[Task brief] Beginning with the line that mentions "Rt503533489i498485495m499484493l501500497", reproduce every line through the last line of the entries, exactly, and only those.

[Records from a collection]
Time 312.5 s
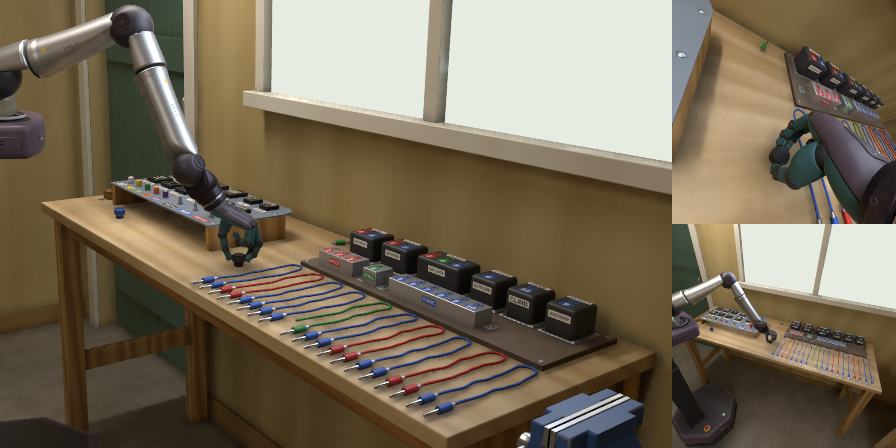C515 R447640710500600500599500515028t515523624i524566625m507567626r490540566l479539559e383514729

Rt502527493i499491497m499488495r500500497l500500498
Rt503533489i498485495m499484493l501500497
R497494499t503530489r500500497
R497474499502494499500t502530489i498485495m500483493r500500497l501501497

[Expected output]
Rt503533489i498485495m499484493l501500497
R497494499t503530489r500500497
R497474499502494499500t502530489i498485495m500483493r500500497l501501497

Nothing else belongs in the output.